Tuesday, December 1, 2009

How dependent is Europe on Russian gas?

Based on Pierre Noel´s report, until the early 2000s, most of Europe’s gas imports came via pipelines. But over the past decade, Europe has become a major customer in the rapidly growing market for liquefied natural gas (LNG), which is transported by sea. Since 2002, LNG from new suppliers such as Nigeria, Egypt, Trinidad or Qatar has accounted for most of the rise in EU gas imports. The share of LNG in EU gas imports has grown from 15% in 2000 to more than 20% in 2007. Even pipeline routes from Russia itself have diversified: the “Yamal-Europe” pipeline, which was opened in the 1990s, has reduced reliance on the Ukrainian corridor.There may be no problem of European overdependence on Russian gas, but this is not to say that all is well on the supply front. Over the next 15-20 years, Gazprom faces serious supply challenges, and the international gas market is likely to experience considerable tightening. These issues, combined with declining indigenous production, mean that in the coming decades Europe could face a gas supply crunch, leading to stagnant or even declining consumption.


Despite controlling the world’s largest gas reserves, Gazprom will find it difficult to maintain its current supply levels. Production from the three “super-giant” west Siberian gas fields, which account for the bulk of Gazprom’s output, is now in steep decline. The company’s ability to maintain, let alone increase, production in the coming decades depends on the development of a new generation of fields on the Yamal Peninsula in northwest Siberia. Gazprom’s official line is that Yamal will come on stream in 2010. But independent analysts and most of the European gas industry think this is highly unlikely. Some mention 2015 as a more realistic date for Yamal’s completion.

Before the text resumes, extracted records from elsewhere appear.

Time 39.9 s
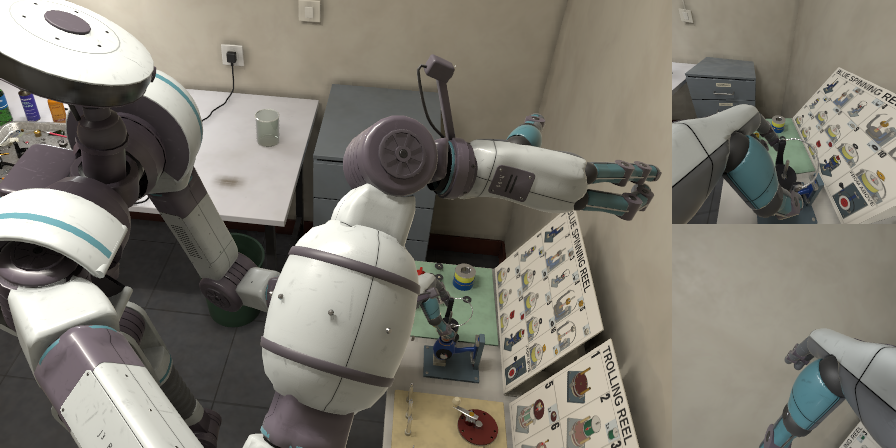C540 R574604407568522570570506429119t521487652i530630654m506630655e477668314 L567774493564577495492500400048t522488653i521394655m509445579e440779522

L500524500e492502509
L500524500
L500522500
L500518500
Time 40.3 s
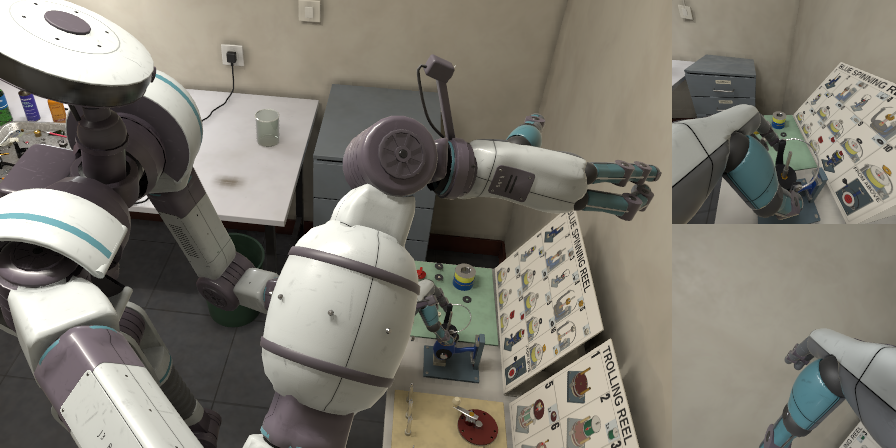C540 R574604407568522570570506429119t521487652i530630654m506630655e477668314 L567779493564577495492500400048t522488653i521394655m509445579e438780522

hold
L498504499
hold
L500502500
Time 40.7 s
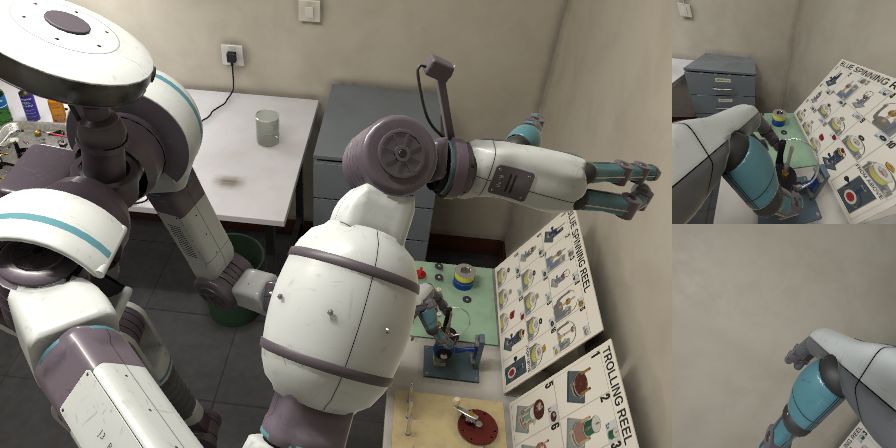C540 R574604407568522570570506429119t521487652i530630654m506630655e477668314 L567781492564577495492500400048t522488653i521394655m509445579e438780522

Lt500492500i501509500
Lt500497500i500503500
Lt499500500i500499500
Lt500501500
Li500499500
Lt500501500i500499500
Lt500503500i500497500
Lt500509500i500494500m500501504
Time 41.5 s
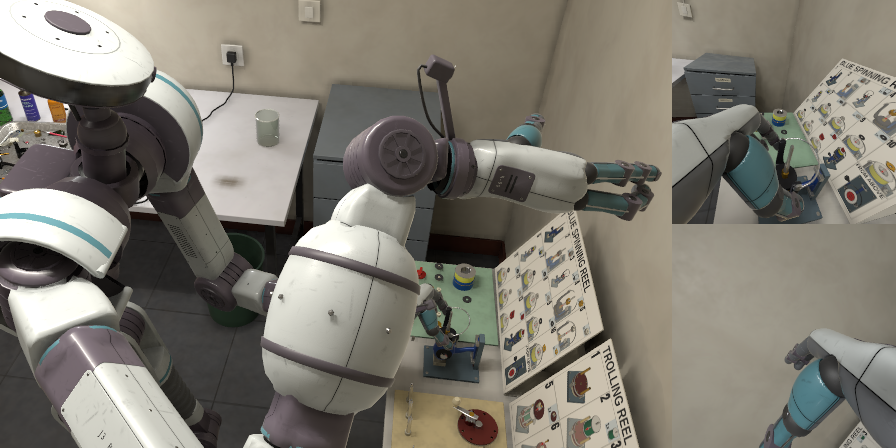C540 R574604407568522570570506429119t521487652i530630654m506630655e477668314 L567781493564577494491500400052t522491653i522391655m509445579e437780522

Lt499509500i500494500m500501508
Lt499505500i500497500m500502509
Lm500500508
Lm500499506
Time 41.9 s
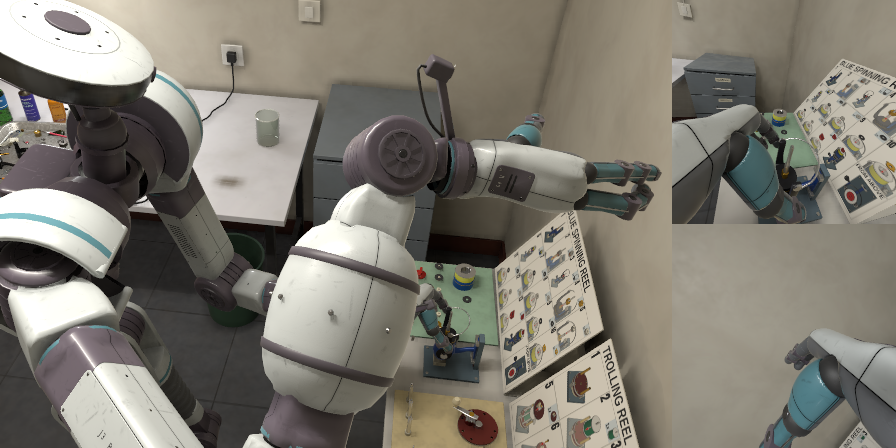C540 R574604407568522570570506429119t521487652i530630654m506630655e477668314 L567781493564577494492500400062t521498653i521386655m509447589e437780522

In fact, Gazprom’s production is already insufficient to meet all the company’s commitments. It depends on two other sources of gas – “independent” Russian producers and imports from Central Asia, especially Turkmenistan – to make up the shortfall. This “bridge” is supposed to supply Gazprom’s needs until the Yamal fields come online. But there is uncertainty over whether Gazprom will be able to source sufficient volumes from Turkmenistan, while independent Russian producers have little incentive to increase their production in the absence of access to Gazprom’s transmission network, which would enable them to reach consumers directly. Moreover, domestic gas consumption in Russia is growing, driven by economic expansion and a gas-intensive electricity mix. So there is at least a risk that Gazprom’s “bridge” to Yamal could collapse. Industry assessments vary from a tight but manageable supply situation to an impending crisis.

As long as Gazprom relies on the Turkmen/independent supplier “gas bridge”, it is unlikely that exports to Europe, at least those under long-term contracts, will increase at all. Depending on how quickly Gazprom can get the Yamal fields on stream, there could be room for increased exports to Europe in the second part of the next decade, though any additional commitments are unlikely to be large. In 2006, major long-term contracts with European importers were renewed until 2030-3514; as west Siberian production declines, these contracts will be serviced increasingly from Yamal, limiting the volumes available for new contracts. Finally, Russia’s political willingness to expand exports to Europe beyond current levels remains unclear.